Ophthalmological Effects: In controlled studies, a higher proportion of patients treated with pregabalin reported blurred vision (7%) than did patients treated with placebo (2%), which resolved in a majority of cases with continued dosing. Less than 1% of patients discontinued pregabalin treatment due to vision-related events (primarily blurred vision).
Although the clinical significance of the ophthalmologic findings is unknown, inform patients to notify their physician if changes in vision occur. If visual disturbance persists, consider further assessment. Consider more frequent assessment for patients who are already routinely monitored for ocular conditions.
Creatine Kinase Elevations: Pregabalin treatment was associated with creatine kinase elevations. Instruct patients to promptly report unexplained muscle pain, tenderness, or weakness, particularly if these muscle symptoms are accompanied by malaise or fever. Discontinue treatment with pregabalin if myopathy is diagnosed or suspected or if markedly elevated creatine kinase levels occur.
Decreased Platelet Count: Pregabalin treatment was associated with a decrease in platelet count. Pregabalin-treated subjects experienced a mean maximal decrease in platelet count of 20 x 103/µL, compared to 11 x 103/µL in placebo patients. In the overall database of controlled trials, 2% of placebo patients and 3% of pregabalin patients experienced a potentially clinically significant decrease in platelets, defined as 20% below baseline value and <150 x 103/µL. A single pregabalin treated subject developed severe thrombocytopenia with a platelet count less than 20 x 103/µL. In randomized controlled trials, pregabalin was not associated with an increase in bleeding-related adverse reactions.
PR Interval Prolongation: Pregabalin treatment was associated with PR interval prolongation. In analyses of clinical trial ECG data, the mean PR interval increase was 3-6 msec at pregabalin doses ≥300 mg/day. This mean change difference was not associated with an increased risk of PR increase ≥25% from baseline, an increased percentage of subjects with on-treatment PR >200 msec, or an increased risk of adverse reactions of second or third degree AV block.
Subgroup analyses did not identify an increased risk of PR prolongation in patients with baseline PR prolongation or in patients taking other PR prolonging medications. However, these analyses cannot be considered definitive because of the limited number of patients in these categories.
Drug Abuse and Dependence: Controlled Substance: Pregabalin is a Schedule V controlled substance.

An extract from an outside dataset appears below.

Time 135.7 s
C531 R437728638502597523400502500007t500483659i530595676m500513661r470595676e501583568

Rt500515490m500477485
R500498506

Pregabalin is not known to be active at receptor sites associated with drugs of abuse. As with any CNS active drug, physicians should carefully evaluate patients for history of drug abuse and observe them for signs of pregabalin misuse or abuse (e.g., development of tolerance, dose escalation, and drug seeking behavior).

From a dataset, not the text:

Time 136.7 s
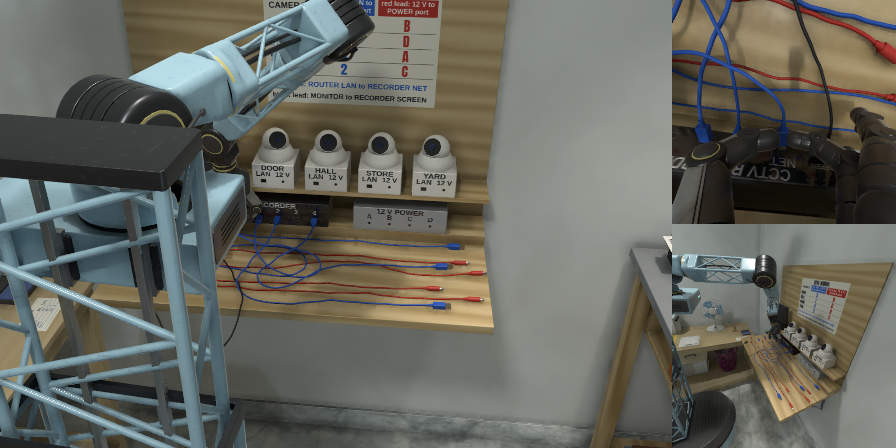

Effects on ability to drive and operate machines: Pregabalin may have minor or moderate influence on the ability to drive and use machines. It may cause dizziness and somnolence and therefore may influence the ability to drive or use machines. Patients are advised not to drive, operate complex machinery or engage in other potentially hazardous activities until it is known whether this medicinal product affects their ability to perform these activities.
Pediatric Use: The safety and efficacy of pregabalin in pediatric patients have not been established.

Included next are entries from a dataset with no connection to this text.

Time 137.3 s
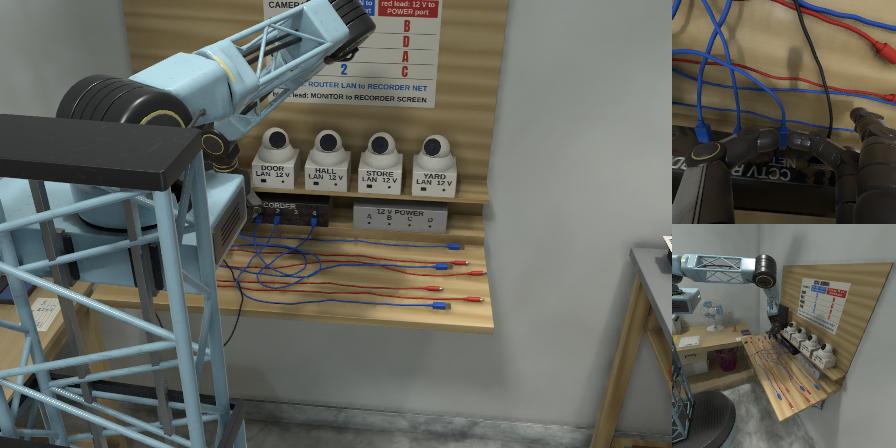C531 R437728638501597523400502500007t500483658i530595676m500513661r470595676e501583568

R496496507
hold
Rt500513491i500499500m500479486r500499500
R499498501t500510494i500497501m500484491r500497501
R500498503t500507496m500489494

Geriatric Use: No overall differences in safety and efficacy were observed between these patients and younger patients. Pregabalin is known to be substantially excreted by the kidney, and the risk of toxic reactions to pregabalin may be greater in patients with impaired renal function. Because pregabalin is eliminated primarily by renal excretion, adjust the dose for elderly patients with renal impairment.